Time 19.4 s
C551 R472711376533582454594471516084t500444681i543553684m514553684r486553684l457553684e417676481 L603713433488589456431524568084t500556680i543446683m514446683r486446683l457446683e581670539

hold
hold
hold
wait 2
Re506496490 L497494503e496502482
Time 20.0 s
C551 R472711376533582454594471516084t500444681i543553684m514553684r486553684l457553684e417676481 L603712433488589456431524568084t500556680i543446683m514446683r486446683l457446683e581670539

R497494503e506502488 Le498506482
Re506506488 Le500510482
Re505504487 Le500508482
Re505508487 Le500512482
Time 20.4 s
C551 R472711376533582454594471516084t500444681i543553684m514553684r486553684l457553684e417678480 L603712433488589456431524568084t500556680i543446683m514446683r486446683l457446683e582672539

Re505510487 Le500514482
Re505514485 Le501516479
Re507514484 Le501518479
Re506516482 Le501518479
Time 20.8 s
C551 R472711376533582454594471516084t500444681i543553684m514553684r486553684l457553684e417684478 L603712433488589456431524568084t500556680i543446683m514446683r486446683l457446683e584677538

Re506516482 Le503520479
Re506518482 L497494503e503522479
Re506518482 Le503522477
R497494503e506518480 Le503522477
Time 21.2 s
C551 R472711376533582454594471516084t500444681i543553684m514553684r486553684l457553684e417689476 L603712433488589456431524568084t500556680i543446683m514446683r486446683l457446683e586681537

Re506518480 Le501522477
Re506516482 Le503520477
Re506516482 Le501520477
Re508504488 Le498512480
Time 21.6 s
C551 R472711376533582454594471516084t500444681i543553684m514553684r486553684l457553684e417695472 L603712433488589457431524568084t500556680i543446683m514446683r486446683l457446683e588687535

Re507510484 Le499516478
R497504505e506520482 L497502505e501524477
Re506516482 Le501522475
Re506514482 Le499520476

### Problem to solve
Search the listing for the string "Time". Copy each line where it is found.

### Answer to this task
Time 19.4 s
Time 20.0 s
Time 20.4 s
Time 20.8 s
Time 21.2 s
Time 21.6 s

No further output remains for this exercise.